PhD student in the LEAP lab analysing cough and speech signals from Coswara dataset (Photo courtesy: Sriram Ganapathy)

Recently, when Sriram decided to take a sabbatical at Google DeepMind, Bangalore, he was thrown head first into the world of large language models (LLMs). He began there in October 2022 – shortly before OpenAI released ChatGPT. He got to learn a great deal about how LLMs are developed, evaluated, and used as research tools. The launch of ChatGPT, he says, drastically reshaped Google’s research landscape. He, too, reoriented his lab’s focus toward practical challenges that involve deploying LLMs for speech and emotion recognition.

After returning from his sabbatical, Sriram’s lab began testing how well LLMs can recognise human emotions. Traditional LLMs, he noted, often struggle to interpret emotion from speech. Recently, the team participated in a challenge hosted at INTERSPEECH 2025, a prestigious AI/ML conference, which invited submissions of emotion-recognition models. Unfortunately, their model was still in training when the challenge closed. “Although we were 12 hours late, the organisers agreed to let us submit our results, and officially we finished fourth on the leaderboard,” Sriram says. “But unofficially, we were informed that our algorithm had scored the most points and would have been on top of the leaderboard, if we had been on time.”

Modern LLMs also suffer from hallucinations – generating one incorrect fact for every four or five correct ones. This poses serious problems when AI is used for decision-making in sectors like finance – approving loans or adjusting interest rates, for instance. Sriram’s lab is now also working on addressing these reliability issues.

Beyond these efforts, Sriram’s group was instrumental in developing Coswara, an app designed to detect signs of COVID-19 from the vocal sounds of infected individuals, like coughing. The underlying model, first developed in 2020, was trained on audio samples collected from people across different regions of India. Sriram shares that there were discussions with the Indian Council of Medical Research (ICMR) to extend the work into a national-level study – including variables like gender-specificity and co-morbidities – but the plans were eventually shelved, and the team instead published their results last year.

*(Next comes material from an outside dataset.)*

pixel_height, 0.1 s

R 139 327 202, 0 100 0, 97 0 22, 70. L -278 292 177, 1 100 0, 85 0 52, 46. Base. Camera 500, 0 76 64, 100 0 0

Sriram Ganapathy with some of his students during a hike in Himachal Pradesh (Photo courtesy: Sriram Ganapathy)

When not in the lab, Sriram’s lab members enjoy group activities, such as weekly marathons across campus or hikes in the outskirts of Bangalore. As for advice to the next generation of students, Sriram quips, “If you wish to work on LLMs, a deep foundation of the fundamentals is preferred over a shallow understanding of a large number of topics, because the LLM itself is better than humans at doing the tasks requiring shallow understanding.”